BigQuery の機能を用いて、単純なベクトル(≒意味)検索ではなく、事前に集計された売れ行きランキングデータを統合することで、ユーザーのニーズに合った人気商品を提案します。
検索の流れは以下の5つのステップで構成されています。
- 検索: ユーザーがキーワードを入力して商品を検索
- テキストをベクトル変換: 入力されたテキストが Text Embeddings API を使ってベクトル表現に変換される
- 類似ベクトルを検索・抽出: BigQuery を使って、商品の説明文のベクトルデータから、入力テキストのベクトルに類似したものを検索・抽出
- 検索結果をプロンプトに組み込み、生成 AI に渡す: 抽出された類似商品の情報が、質問応答用のプロンプトに埋め込まれ、Gemini/PaLM2 API に渡される
- 検索結果表示: 生成 AI が生成した自然言語の回答が、ユーザーに返される
ユースケース
このアプリケーションは、ファッション用品を扱う小売店での活用を想定しています。店舗のスタッフが接客中に、お客様の要望を聞きながらチャットボットを使って、お客様のニーズに最も合致する商品を検索することができます。
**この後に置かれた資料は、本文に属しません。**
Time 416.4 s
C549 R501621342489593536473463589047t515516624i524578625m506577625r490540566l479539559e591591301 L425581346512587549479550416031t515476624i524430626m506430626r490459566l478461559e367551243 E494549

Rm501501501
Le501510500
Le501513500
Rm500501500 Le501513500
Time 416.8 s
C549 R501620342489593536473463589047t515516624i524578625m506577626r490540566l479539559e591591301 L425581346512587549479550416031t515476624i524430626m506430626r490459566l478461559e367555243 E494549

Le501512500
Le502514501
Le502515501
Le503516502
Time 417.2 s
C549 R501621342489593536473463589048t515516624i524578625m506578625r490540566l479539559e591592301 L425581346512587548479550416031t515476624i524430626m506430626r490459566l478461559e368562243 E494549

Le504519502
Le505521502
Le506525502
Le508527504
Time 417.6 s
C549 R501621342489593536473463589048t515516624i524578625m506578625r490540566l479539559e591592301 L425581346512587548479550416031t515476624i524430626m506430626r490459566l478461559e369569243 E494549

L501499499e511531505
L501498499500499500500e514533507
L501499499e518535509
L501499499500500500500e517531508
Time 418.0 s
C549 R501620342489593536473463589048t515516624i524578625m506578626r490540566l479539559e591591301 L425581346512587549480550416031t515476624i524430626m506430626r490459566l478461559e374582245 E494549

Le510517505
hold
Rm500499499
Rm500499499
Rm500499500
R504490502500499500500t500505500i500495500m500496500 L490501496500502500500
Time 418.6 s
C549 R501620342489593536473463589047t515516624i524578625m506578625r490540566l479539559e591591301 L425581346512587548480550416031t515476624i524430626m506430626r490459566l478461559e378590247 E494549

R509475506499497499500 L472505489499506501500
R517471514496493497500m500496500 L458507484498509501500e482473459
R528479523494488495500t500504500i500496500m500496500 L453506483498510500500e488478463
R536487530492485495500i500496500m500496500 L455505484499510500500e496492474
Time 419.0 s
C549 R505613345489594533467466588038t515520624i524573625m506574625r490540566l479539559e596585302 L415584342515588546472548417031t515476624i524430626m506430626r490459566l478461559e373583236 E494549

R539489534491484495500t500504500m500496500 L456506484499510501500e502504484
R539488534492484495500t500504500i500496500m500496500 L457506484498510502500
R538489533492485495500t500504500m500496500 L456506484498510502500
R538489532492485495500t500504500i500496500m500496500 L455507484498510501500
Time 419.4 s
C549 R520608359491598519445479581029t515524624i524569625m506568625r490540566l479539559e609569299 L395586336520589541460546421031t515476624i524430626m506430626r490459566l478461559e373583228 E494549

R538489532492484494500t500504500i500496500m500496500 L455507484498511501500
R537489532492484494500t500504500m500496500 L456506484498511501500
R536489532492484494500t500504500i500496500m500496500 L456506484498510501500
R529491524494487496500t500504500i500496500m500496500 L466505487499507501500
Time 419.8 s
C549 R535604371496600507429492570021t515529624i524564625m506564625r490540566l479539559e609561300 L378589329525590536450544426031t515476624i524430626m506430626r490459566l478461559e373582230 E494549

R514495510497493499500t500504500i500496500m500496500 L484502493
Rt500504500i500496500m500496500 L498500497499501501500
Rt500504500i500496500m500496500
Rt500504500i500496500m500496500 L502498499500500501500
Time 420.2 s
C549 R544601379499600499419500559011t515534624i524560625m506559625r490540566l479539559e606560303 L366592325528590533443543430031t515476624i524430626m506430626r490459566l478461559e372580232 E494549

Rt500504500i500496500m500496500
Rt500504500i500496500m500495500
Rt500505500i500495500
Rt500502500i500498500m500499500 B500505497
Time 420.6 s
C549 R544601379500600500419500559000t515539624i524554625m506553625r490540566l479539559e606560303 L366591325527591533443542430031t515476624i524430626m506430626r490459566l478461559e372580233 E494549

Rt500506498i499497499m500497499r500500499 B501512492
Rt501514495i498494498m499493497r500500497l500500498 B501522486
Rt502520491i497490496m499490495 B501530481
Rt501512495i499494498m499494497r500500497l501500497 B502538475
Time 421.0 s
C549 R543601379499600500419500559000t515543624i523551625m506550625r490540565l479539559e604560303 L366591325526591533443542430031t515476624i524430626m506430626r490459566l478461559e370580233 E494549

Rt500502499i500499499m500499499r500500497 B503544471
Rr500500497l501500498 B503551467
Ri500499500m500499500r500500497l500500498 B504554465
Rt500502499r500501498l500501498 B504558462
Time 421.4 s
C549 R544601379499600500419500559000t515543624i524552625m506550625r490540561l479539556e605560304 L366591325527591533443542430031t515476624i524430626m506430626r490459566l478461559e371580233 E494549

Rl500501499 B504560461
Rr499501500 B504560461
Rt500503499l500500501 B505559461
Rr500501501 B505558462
このチャットボットは、自然言語処理技術を用いて、ユーザーの質問の意図を理解し、最も関連性の高い商品情報を提示します。
背景とメリット
近年、リテール業界では、店舗とECサイトを組み合わせたハイブリッド型の販売スタイルが主流となりつつあります。店舗販売の強みは、販売員が直接お客様と対面で接客し、人間の言葉で商品の魅力を伝えられる点にあります。
このような環境下では、販売員一人一人が幅広い商品カテゴリの知識を持ち、お客様の曖昧な要望から適切な商品を見つけ出せることが重要になります。加えて、それらの商品の特徴や売れ行き状況も把握しておく必要があります。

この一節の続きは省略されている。